と、そこへ、1人の青年が近づき、ボクに話しかけてきました。20代とおぼしき黒人でとてもフレンドリー。

どこから来たの?日本?どこに行くの?ブラブラ?いいねえ。

解放感から心の扉を全開にしていた無邪気なボクは、人のよさそうな現地人と話が弾んで嬉しかった。その時までは。

5分ほど雑談した頃、彼は懐からまず1枚のCDを、続いてポケットからサインペンを取り出し、"What's your name?"と聞いてきました。

素直に自分のニックネームを伝えるボク。

すると彼は、手慣れた仕草でサインペンを走らせ、そのニックネームをCDの盤面にカッコよく書き上げました。自分のサインを添えて。

で、"It's for you"と言って渡してきました。

なんや、お土産くれるゆうんかいな、ええヤツやん。
わい、CD聴かへんけどな。
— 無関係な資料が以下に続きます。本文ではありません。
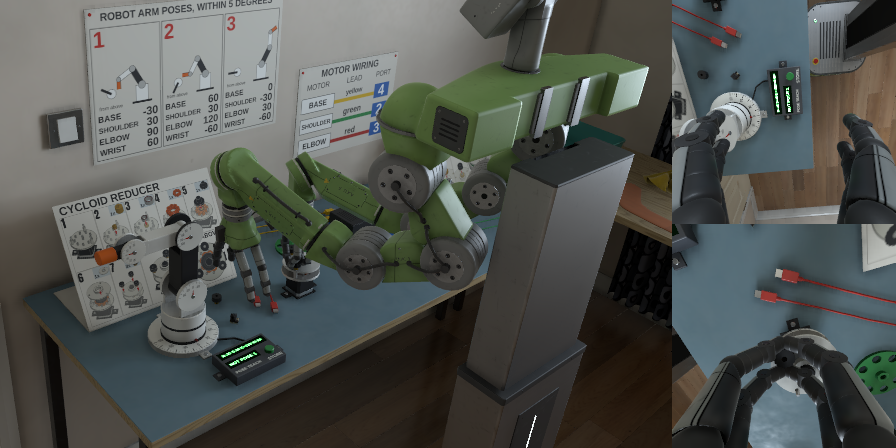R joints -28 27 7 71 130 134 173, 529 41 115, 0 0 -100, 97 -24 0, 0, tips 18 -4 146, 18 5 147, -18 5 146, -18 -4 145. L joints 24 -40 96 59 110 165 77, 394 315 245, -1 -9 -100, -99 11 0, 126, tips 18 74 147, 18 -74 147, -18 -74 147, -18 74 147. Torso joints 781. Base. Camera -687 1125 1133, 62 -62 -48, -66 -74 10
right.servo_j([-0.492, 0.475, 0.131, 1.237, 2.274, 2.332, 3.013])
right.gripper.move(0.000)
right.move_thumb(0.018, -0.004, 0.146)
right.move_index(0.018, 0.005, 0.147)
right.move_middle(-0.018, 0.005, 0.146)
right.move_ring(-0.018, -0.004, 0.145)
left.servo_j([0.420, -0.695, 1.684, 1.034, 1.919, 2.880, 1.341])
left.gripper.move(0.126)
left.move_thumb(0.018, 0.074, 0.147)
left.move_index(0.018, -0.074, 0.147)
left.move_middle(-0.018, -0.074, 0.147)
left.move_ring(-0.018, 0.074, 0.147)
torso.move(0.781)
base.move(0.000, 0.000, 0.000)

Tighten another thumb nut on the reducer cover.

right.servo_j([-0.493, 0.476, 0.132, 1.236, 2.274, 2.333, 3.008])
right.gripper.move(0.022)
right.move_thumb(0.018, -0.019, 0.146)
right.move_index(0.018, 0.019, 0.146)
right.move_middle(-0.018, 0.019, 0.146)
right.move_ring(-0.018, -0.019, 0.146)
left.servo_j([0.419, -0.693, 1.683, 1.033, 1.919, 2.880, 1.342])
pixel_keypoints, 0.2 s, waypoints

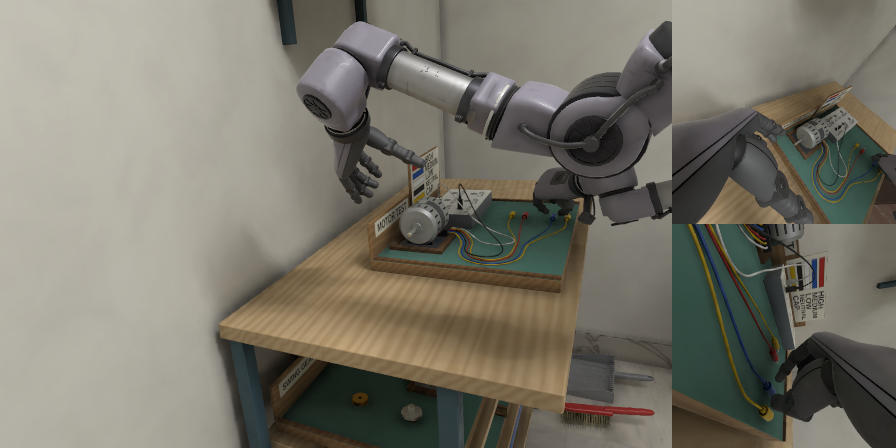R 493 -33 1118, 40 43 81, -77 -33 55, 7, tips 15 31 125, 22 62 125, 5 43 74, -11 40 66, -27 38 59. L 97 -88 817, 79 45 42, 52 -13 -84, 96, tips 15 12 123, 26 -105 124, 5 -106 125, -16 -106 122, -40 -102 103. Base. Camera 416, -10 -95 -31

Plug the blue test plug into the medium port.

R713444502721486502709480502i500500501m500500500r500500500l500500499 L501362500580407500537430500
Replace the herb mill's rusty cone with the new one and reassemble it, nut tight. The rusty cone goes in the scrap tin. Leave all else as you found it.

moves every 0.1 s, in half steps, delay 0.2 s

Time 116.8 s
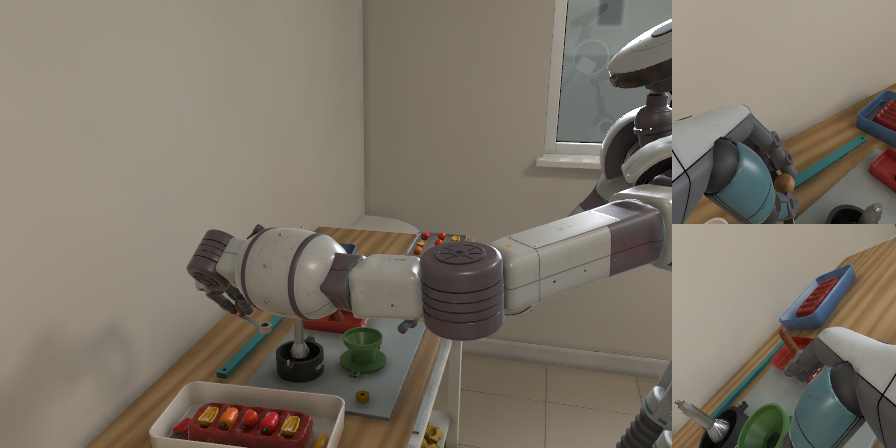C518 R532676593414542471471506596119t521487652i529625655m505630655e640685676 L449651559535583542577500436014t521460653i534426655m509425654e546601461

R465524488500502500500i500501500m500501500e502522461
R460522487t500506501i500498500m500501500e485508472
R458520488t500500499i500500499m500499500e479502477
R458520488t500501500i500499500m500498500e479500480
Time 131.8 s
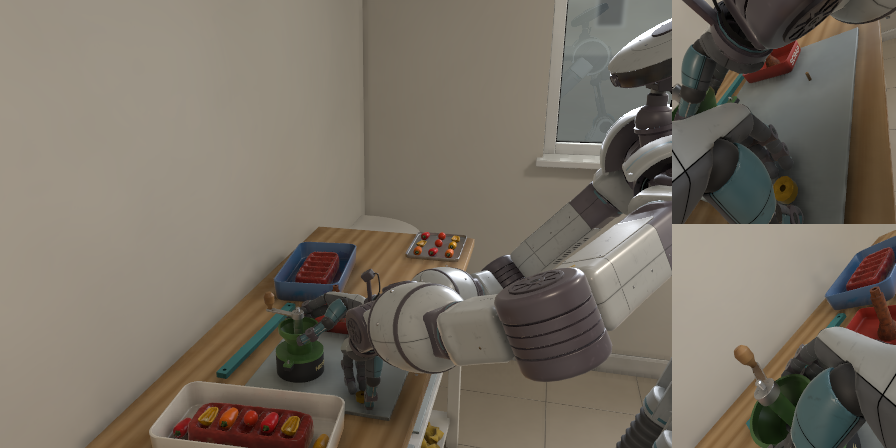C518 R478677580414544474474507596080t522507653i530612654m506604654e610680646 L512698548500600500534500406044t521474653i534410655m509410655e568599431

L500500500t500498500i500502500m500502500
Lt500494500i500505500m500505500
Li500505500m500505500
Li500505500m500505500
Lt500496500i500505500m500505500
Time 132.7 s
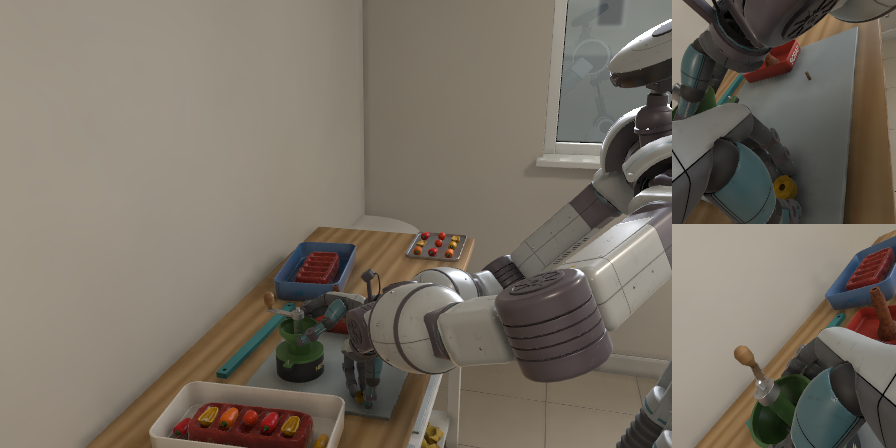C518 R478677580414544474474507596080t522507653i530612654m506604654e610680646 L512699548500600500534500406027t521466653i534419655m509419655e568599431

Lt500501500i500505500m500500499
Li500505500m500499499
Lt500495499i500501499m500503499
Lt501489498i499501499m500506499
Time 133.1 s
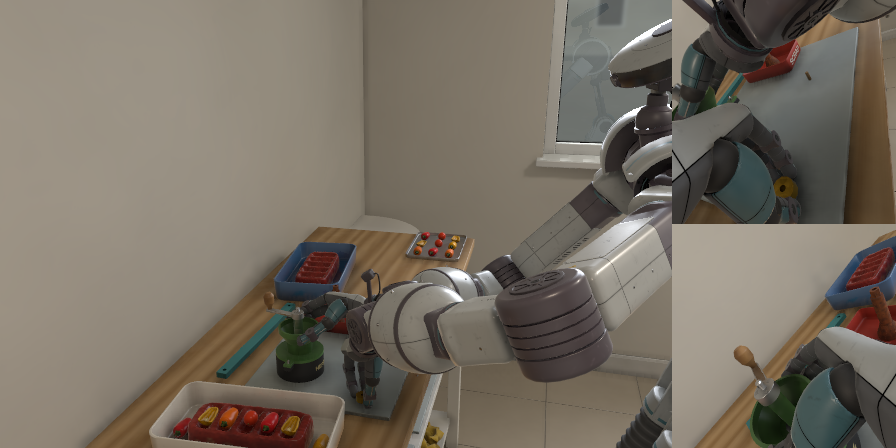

てゆうか、CDを再生するマシンないねんけどな...と内心思いながら受け取るボク。
※本当は関西人ではないのですが、なんとなくこの場合関西弁の方が雰囲気が出る気がしたのでこれで行きます。

Thank you!と返したところで、目の前に突き出されたのは、手のひらを上に向けた彼の手。

は?何なん?なんかお返しが欲しいん?

お金を要求してきました。

!!!!
なんやて!?

やられました、ふざけた話です。ここは日本人代表として舐められるわけには行きません。

No, definitely no. Why do I have to pay you?
I've never told you that I'd buy it from you.
Isn't it a gift for me?
絶対イヤや。なんで払わなあかんねん。
だれが買いたいゆうた?
プレゼントちゃうんかい!

この時必ずしも冷静とは言えなかったボクは、抗議をまくし立てます。

しかし、敵もさるもの。何を言っても、10分経っても一歩も引きません。なだめたりすかしたりされるうち、面倒くさくなってきました。だって、まだ今日の楽しい予定の第一歩ですよ?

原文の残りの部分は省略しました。